Chair Janet Yellen said the Federal Reserve still expects to raise
interest rates gradually while making it clear that continued market turmoil could throw the
central bank off course from the multiple increases that policy makers have forecast for 2016. “Financial conditions in the United States have recently become less supportive of growth,” Yellen said in testimony prepared for delivery Wednesday before the House Financial Services Committee in Washington.
“These developments, if they prove persistent, could weigh on the outlook for economic activity and the labor market.” With her testimony on Wednesday, Yellen joined Vice Chairman Stanley Fischer and other senior Fed officials in declaring it’s too soon to tell whether sharp drops in stocks, oil prices and some bond yields represent passing volatility or reflect worsening global economic fundamentals that will dampen growth and
inflation in the U.S. “
The FOMC anticipates that economic conditions will evolve in a manner that will warrant only gradual increases in the federal funds rate,” Yellen said, repeating language from the committee’s January statement almost verbatim.

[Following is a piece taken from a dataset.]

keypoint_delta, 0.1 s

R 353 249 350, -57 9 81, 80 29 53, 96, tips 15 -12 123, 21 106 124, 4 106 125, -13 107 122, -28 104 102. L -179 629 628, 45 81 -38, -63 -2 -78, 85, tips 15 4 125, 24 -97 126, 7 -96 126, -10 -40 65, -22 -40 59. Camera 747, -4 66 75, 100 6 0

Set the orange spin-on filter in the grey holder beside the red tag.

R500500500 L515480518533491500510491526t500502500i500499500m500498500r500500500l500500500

Yellen noted that U.S. economic growth in 2015 slowed to an estimated 1.75 percent, restrained especially by the impact of a strengthened dollar on exporters. Still, she said, household spending had gotten a boost from lower fuel prices and steady jobs growth, a trend she expected will continue. “Ongoing employment gains and faster wage growth should support the growth of real incomes and therefore consumer spending, and global economic growth should pick up over time, supported by highly accommodative monetary policies abroad,” Yellen said.